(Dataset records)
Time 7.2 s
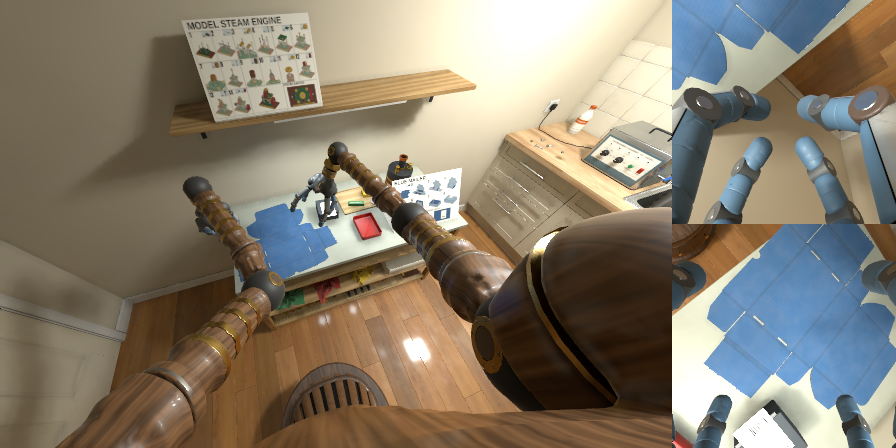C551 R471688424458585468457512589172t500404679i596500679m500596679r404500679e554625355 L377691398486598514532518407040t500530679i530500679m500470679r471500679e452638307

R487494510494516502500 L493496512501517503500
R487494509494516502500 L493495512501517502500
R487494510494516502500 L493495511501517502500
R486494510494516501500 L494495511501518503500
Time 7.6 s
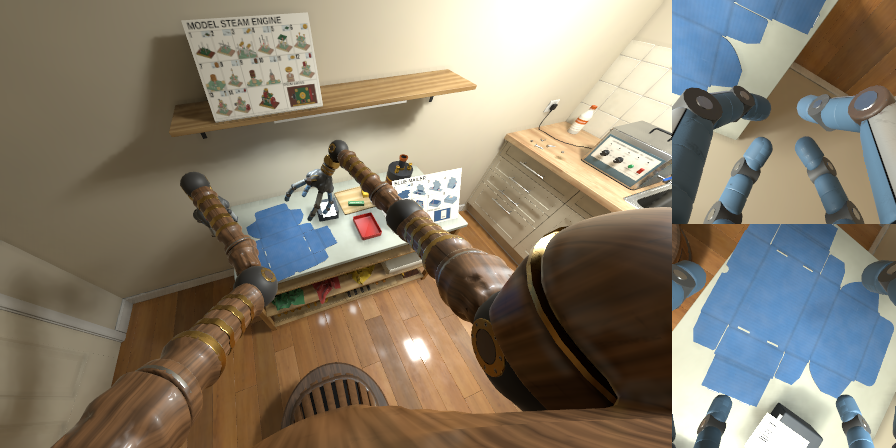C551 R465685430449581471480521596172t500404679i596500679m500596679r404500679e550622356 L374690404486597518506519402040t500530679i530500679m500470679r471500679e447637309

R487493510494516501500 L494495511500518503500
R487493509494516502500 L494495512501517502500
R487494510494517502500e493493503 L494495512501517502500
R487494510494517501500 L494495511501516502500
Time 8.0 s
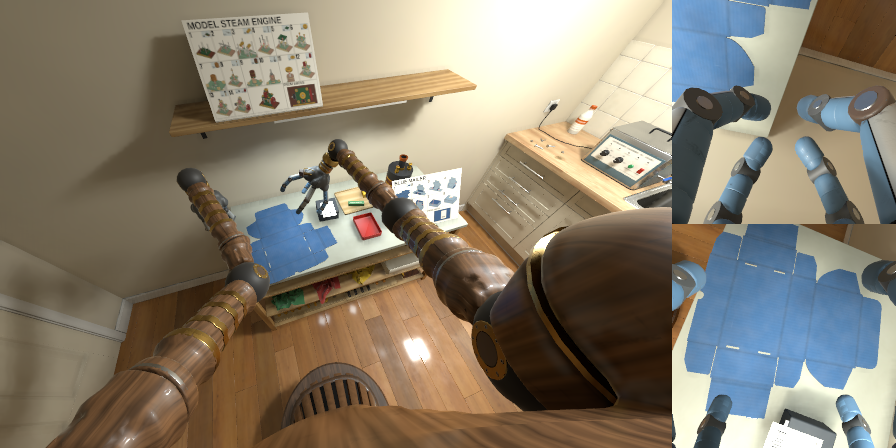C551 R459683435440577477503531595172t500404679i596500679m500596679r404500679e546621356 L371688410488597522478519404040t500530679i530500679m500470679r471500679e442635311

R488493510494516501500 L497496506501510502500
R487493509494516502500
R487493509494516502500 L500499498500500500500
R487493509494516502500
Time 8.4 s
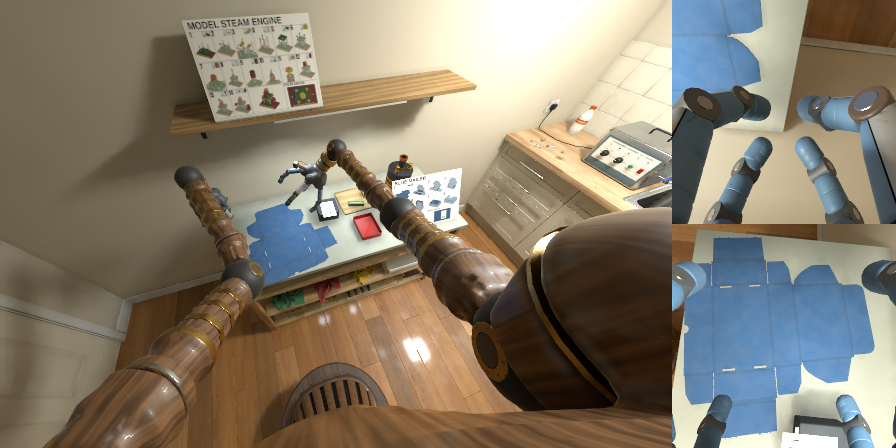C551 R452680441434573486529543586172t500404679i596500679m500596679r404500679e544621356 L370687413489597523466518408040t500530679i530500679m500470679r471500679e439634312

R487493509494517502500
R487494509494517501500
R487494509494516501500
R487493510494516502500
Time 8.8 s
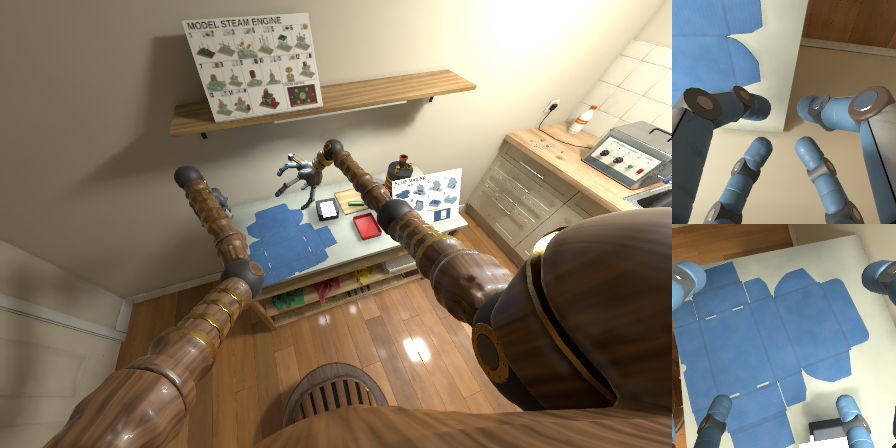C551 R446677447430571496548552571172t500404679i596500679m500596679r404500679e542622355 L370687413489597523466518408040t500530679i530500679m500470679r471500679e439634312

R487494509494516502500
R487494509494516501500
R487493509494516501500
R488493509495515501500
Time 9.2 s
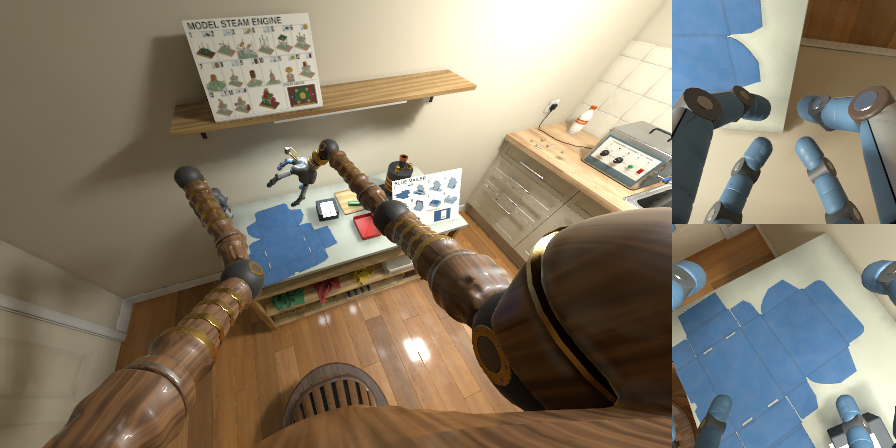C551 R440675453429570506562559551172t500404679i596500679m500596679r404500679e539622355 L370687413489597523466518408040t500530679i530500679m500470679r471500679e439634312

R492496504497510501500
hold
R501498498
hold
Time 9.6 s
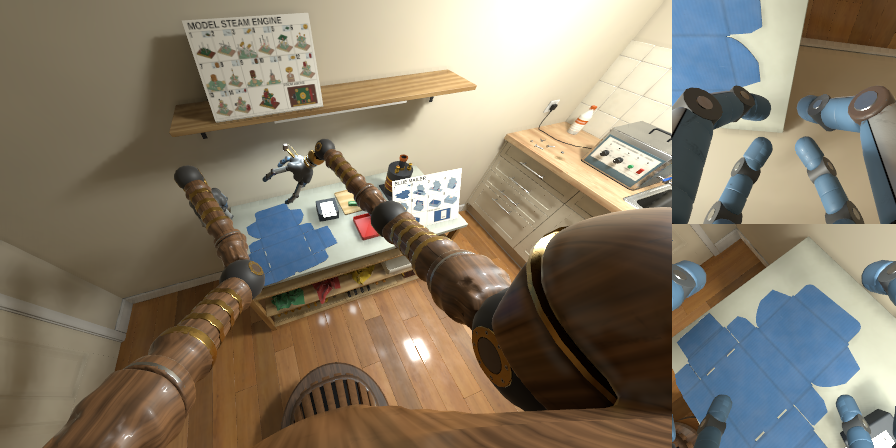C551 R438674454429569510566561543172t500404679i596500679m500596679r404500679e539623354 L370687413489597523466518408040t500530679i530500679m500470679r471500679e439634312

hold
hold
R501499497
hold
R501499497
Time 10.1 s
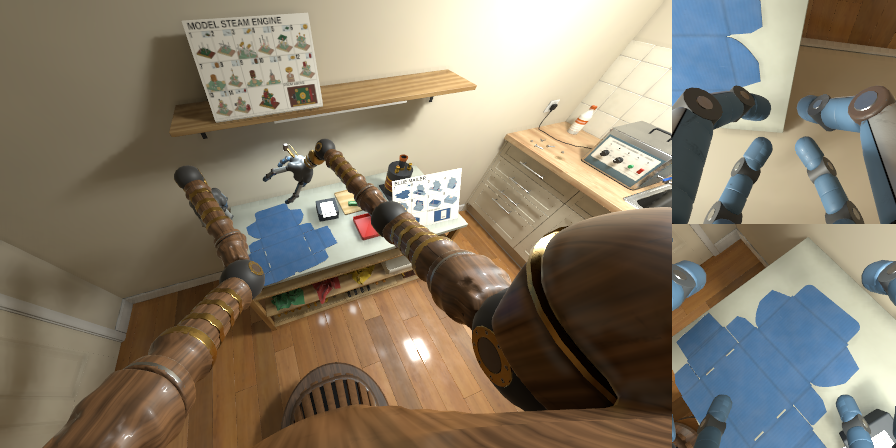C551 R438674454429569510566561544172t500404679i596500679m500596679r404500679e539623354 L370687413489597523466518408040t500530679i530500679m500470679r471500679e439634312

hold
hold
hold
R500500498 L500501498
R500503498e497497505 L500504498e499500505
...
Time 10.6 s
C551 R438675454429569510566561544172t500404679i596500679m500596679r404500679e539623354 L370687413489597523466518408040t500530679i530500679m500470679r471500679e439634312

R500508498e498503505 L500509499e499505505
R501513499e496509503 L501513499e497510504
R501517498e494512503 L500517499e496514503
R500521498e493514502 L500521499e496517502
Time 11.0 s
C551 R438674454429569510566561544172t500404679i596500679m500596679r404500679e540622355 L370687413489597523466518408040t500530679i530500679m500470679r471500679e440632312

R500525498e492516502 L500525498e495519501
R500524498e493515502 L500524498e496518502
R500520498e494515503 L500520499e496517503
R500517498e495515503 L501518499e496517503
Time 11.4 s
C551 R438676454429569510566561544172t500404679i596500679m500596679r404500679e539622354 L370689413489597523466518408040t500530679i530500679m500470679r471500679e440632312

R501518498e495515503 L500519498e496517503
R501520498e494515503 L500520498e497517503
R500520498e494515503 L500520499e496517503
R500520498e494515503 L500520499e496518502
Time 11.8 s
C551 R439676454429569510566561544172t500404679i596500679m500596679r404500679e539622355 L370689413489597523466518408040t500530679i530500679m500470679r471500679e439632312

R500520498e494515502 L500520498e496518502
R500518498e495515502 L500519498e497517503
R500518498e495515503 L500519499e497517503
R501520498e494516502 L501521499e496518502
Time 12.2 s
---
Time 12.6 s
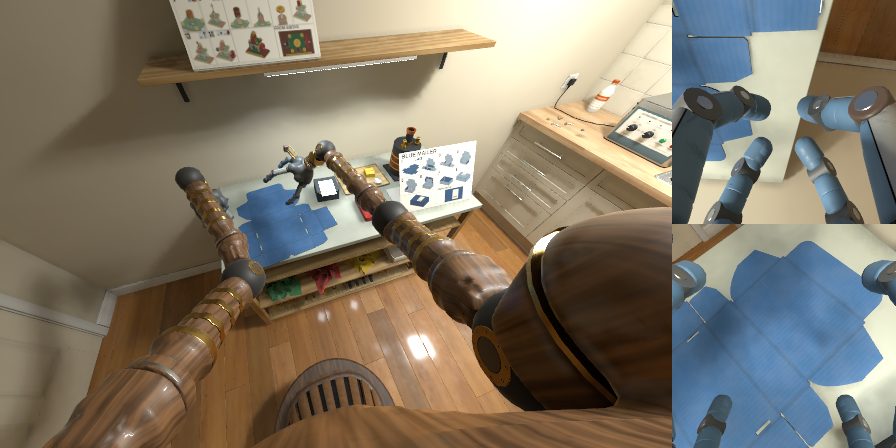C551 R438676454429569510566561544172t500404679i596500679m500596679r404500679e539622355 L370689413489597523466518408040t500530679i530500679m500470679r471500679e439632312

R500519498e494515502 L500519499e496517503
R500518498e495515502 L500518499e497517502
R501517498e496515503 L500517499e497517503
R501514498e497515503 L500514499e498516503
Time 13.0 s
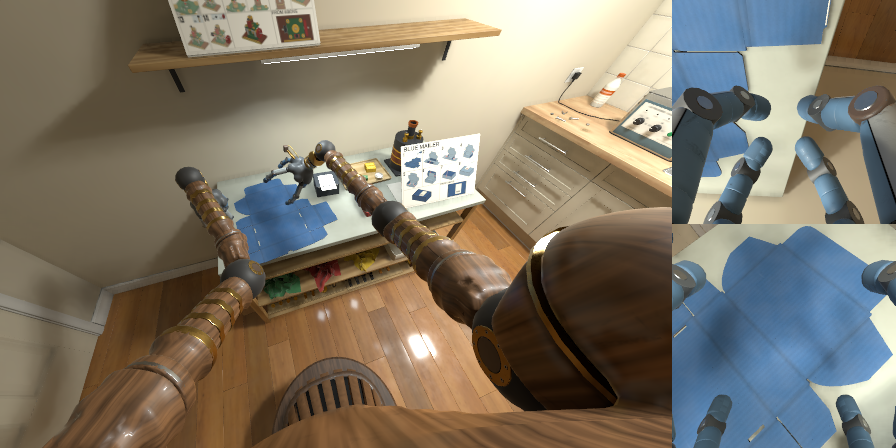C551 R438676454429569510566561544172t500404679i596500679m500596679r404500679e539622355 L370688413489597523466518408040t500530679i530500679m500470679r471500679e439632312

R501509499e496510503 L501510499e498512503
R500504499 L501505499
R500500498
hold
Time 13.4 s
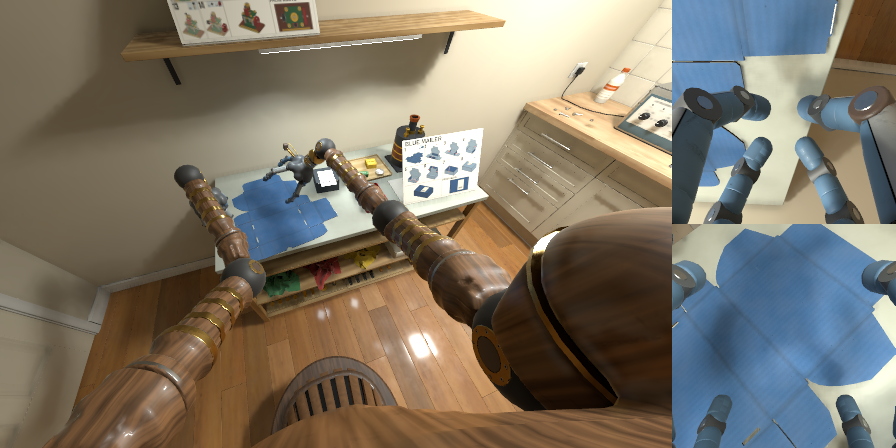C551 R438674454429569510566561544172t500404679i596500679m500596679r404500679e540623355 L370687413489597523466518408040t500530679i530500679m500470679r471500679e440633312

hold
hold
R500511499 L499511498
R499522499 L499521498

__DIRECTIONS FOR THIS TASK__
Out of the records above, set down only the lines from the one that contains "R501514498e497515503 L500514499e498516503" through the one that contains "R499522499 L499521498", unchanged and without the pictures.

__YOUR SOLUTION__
R501514498e497515503 L500514499e498516503
Time 13.0 s
C551 R438676454429569510566561544172t500404679i596500679m500596679r404500679e539622355 L370688413489597523466518408040t500530679i530500679m500470679r471500679e439632312

R501509499e496510503 L501510499e498512503
R500504499 L501505499
R500500498
hold
Time 13.4 s
C551 R438674454429569510566561544172t500404679i596500679m500596679r404500679e540623355 L370687413489597523466518408040t500530679i530500679m500470679r471500679e440633312

hold
hold
R500511499 L499511498
R499522499 L499521498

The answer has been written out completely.